Jade backed away in horror, then spun and galloped away. The Doctor merely sighed and sat down, a small frown on his face as one armored hoof connected with the back of his head. Then, everything went white.


The Doctor winced, clutching at his head. The bright white room was not doing his hoof-induced headache any favors. Where was he?

Console. Round things. White. Ah.

“This dream again?” he wondered aloud. “Is this going to happen every time I get knocked out? That could get tedious.”

He glanced up. There was still no door to the outside world. On the other hoof, this was only a dream.

Only a dream, Doctor?

The Time Lord rolled his eyes. “Oh, get Grandfathered,” he said flatly. “You didn’t get me in my sixth incarnation, and you certainly can’t mold me into your image in the one regeneration you’ve got left. Don’t you get it? You’ve lost. All you can do is meddle in my dreams, and you’re even more hopeless at that than you were at law. You’re lost potential, a cut chapter, regeneration-X.” He felt immensely satisfied with that pun. “I don’t plan to go up in golden flame again anytime soon, but when I do, it won’t be to turn into you, Scrapyard. Leave my mind before I make you leave.”

The white stallion appeared out of nowhere, not quite popping into existence, but rather suddenly allowing himself to be seen where the Doctor realized that he had been standing all along. He was a pegasus, this time. “Dreams, Doctor, are far more than phantasmic imaginings. They are, rather, a window into the psyche, a—”

“Don’t care.”

The Valeyard’s smile faded slightly. “Dreams can open doors to the most unimaginable, unbearable—”

“Still don’t care.’

The white pegasus scowled. “This is not a dream! It is a nightmare, Doctor. Your worst nightmare!”

The Doctor looked decidedly unimpressed. “You know, you haven’t got any less dramatic since the trial?”

The TARDIS suddenly flickered and faded, leaving the two in near-perfect darkness. “Odd coincidence, isn’t it,” the Valeyard murmured. “Your precious box has been misfiring more and more often, lately, leaving you stranded in dreadful situations quite away from where you had intended. At the same time, a certain Time Lord foe turns up to meddle with your mind. I wonder what the connection might be?”

The Doctor stiffened. “What did you do to my ship.”

The Valeyard’s scowl twisted into a smirk. “My ship as well, I think you’ll find. Tricky to get her to do anything, really, but I’ll manage in the end.”

“That turbulence.”

“All me, yes.”

“The burnt out crystal was you as well.”

“Quite.”

“Why? If I die, that’s the end of you as well.”

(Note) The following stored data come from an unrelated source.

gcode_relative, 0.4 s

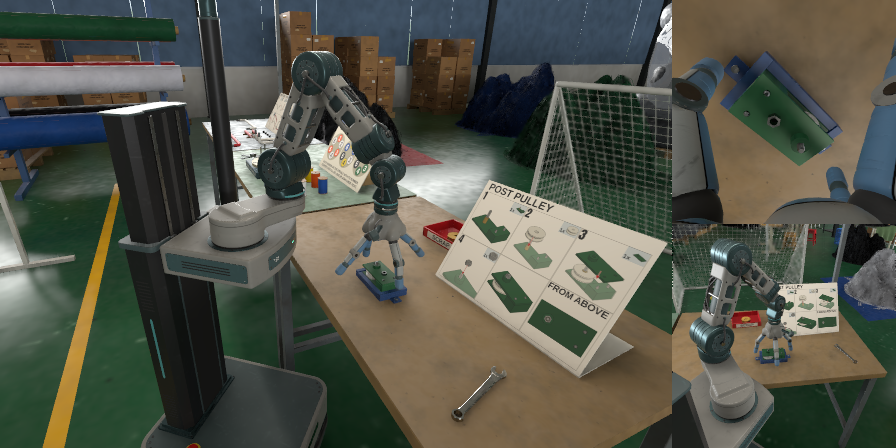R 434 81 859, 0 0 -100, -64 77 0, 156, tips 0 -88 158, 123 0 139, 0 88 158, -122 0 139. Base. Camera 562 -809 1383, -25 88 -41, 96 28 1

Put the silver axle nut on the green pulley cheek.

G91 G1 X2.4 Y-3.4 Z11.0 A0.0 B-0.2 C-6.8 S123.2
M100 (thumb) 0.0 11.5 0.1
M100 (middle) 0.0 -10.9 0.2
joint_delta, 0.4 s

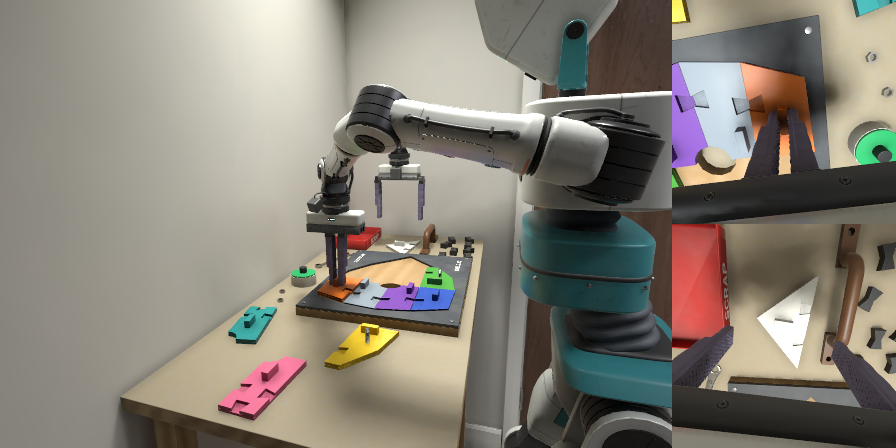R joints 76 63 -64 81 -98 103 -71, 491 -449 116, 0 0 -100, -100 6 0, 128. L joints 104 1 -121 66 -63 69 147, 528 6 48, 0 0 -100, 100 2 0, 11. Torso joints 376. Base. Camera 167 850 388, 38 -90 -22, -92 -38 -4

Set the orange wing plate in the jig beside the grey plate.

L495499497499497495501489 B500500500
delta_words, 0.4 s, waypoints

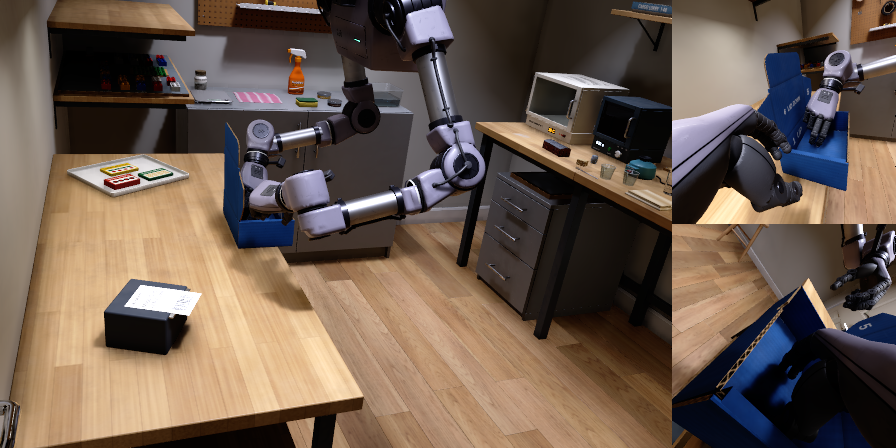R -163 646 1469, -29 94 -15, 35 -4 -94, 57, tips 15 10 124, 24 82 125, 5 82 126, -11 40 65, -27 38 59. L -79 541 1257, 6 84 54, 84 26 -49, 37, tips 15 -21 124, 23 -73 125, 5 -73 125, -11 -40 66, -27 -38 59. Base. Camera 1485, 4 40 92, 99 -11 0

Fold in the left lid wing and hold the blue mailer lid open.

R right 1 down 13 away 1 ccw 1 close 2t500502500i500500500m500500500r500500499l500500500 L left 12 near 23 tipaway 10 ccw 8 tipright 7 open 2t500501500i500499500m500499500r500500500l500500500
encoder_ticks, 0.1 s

“If you die, yes. But, oh, Doctor, your weak point has always been so very very obvious. I don’t want to kill you. Your companions, on the other hand… beg pardon, other hoof.”

The Doctor’s face froze. “Don’t you dare.” His voice was the north wind.

The Valeyard’s smirk bloomed. “Or what? You’ll kill me? Destroy me, annihilate my planet? Exterminate? What, Doctor? What will you do to me that you haven’t already done to yourself, and oh so many others? Go on, I’m genuinely curious.”

The tan stallion said nothing, merely glaring at his alter-ego. The Valeyard smiled. “I’ll see you soon, Doctor. You and your friends.” And then he was gone, leaving the Doctor alone in the void.